TOM W. BLACKBURN Short Grass

TOM W. BLACKBURN – Short Grass. Simon & Schuster, hardcover, 1947. Paperback reprints include: Bantam 207, November 1948; Bantam 1164, September 1953, Dell 7980, April 1973; Dell 17980, June 1979.

   For no good reason I can think of, Tom Blackburn (1913–1992) is not included in the second edition of 20th Century Western Writers, and he should be. I am surprised that he is not. He was a prolific writer of westerns for the pulps, hardcovers, paperbacks, movies and a number of 50s and 60s TV series. His career began perhaps with “Wagontongue’s Last Town-Tamer” which appears in Star Western, February 1940, his earliest entry in the online FictionMags Index.

   His wikipedia entry appears here, where you will learn that he may be best remembered as the person who wrote the lyrics to “The Ballad of Davy Crockett.” Among several other TV series he wrote for are Maverick, Bronco, and Daniel Boone. It’s quite a résumé.

TOM W. BLACKBURN Short Grass

   And as a western, Short Grass is quite a novel, impressive in both its exposition and impact, with (in my opinion) as much emphasis on “novel” as “western,” and perhaps more. It starts out in flurry of action, and it barely ever lets up – perhaps only in the middle, with an ending that if properly filmed, would be a humdinger of a movie. (I’ll get back to this shortly.)

   Steve Llewellyn is the primary protagonist, a wandering cowpoke – if not gunman, a drifter whose past we never learn much about – and an innocent bystander, if you will, who gets caught up in a shooting incident in a saloon between two other fellows. He’s wounded and – we’ve read this before – is soon found by a woman who takes him home to recover.
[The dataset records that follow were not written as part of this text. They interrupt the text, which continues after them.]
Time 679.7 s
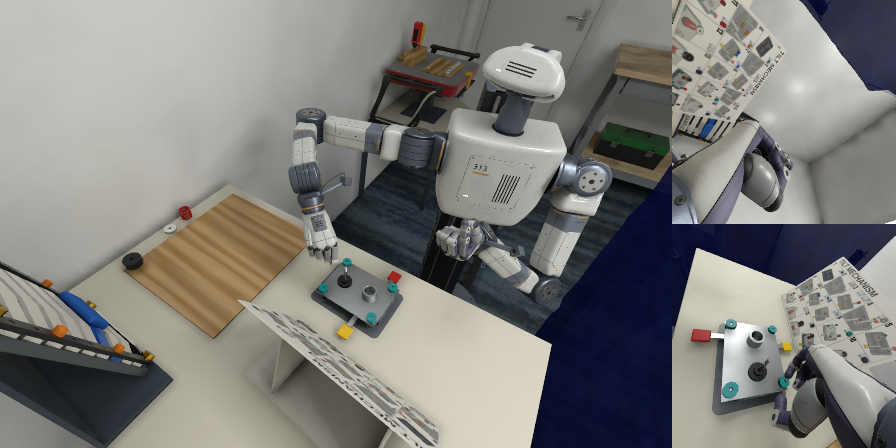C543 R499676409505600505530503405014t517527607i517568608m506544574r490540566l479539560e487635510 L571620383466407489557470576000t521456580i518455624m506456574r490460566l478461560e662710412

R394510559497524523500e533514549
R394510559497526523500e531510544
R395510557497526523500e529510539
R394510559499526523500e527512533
TOM W. BLACKBURN Short Grass

   Things happen fast in this book. Other westerns may draw the next step out for any number of chapters, but Steve doesn’t wait nearly that long. He kisses Sharon Lynch on page 36, and in the Dell paperback I read, there still are almost 200 pages yet to come. The course of romance does not come easily, though. Steve believes in the use of his gun. Sharon does not. She does believe violence is the solution to anything. Not a good combination, and once she sees what Steve is capable of, she rejects him, and they part.
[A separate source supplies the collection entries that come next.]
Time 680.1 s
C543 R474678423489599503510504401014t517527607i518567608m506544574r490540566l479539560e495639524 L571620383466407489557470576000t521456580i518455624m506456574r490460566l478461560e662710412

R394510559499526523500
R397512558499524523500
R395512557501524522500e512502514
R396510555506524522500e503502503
   As a synopsis, this is too short and far too easy. The two are adults, and their behavior, their thoughts, their actions, their problems, are those of adults. When they meet later, in Kansas, not Texas, five years have passed, Steve has become a homesteader, Sharon has remarried (to a man too weak for her) and the local marshal (Ord Keown) has an eye on her.

TOM W. BLACKBURN Short Grass

   Besides the complications a love triangle (well, yes, a quadrangle) can bring, the past that both Steve and Sharon have fled comes back to haunt them again in the form of rancher Hal Fenton. The latter is someone would not mind gaining some revenge as well as some open range for his cattle he and his men have brought up for market from Texas.
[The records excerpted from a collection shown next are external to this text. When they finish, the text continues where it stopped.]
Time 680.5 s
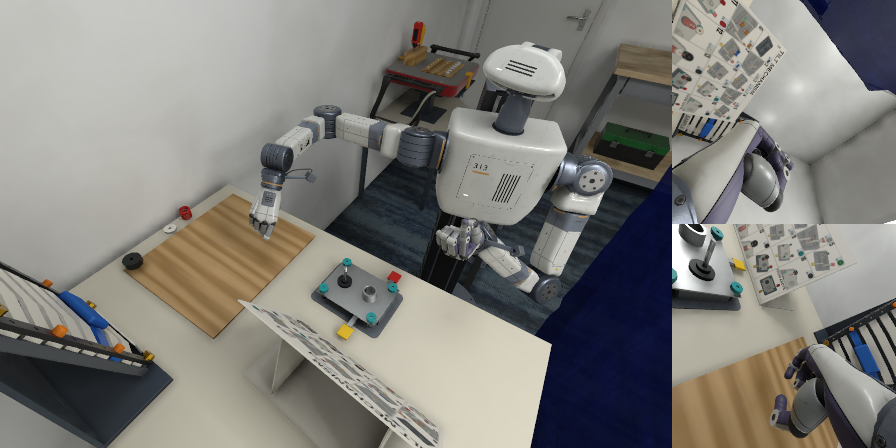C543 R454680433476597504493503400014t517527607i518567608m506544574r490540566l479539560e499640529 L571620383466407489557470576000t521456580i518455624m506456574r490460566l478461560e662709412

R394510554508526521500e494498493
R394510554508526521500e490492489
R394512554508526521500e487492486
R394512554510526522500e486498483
   This is a tale with several twists and turns in it, surprisingly so, but it is the people involved that make the story so memorable. These are real people with real problems, and this being a western, only violence, sudden death and a fast and bloody shootout at the end can salvage any hope for them – the ones who survive, that is.

   I suggested earlier that this movie would make a humdinger of a movie. I have not seen it yet, but I have it on order. The film that was made of this book is entitled Short Grass (Allied Artists, 1950), and the screenplay was written by none other than Mr. Blackburn himself. The names of the characters are the same, and the plot summary on IMDB suggests that very few changes were made. Rod Cameron stars as Llewellyn, Cathy Downs as Sharon Lynch, Johnny Mack Brown as Sheriff Ord Keown, with Morris Ankrum as Hal Fenton. I’ll report on my findings later. With stars like these, I’m hoping for the best.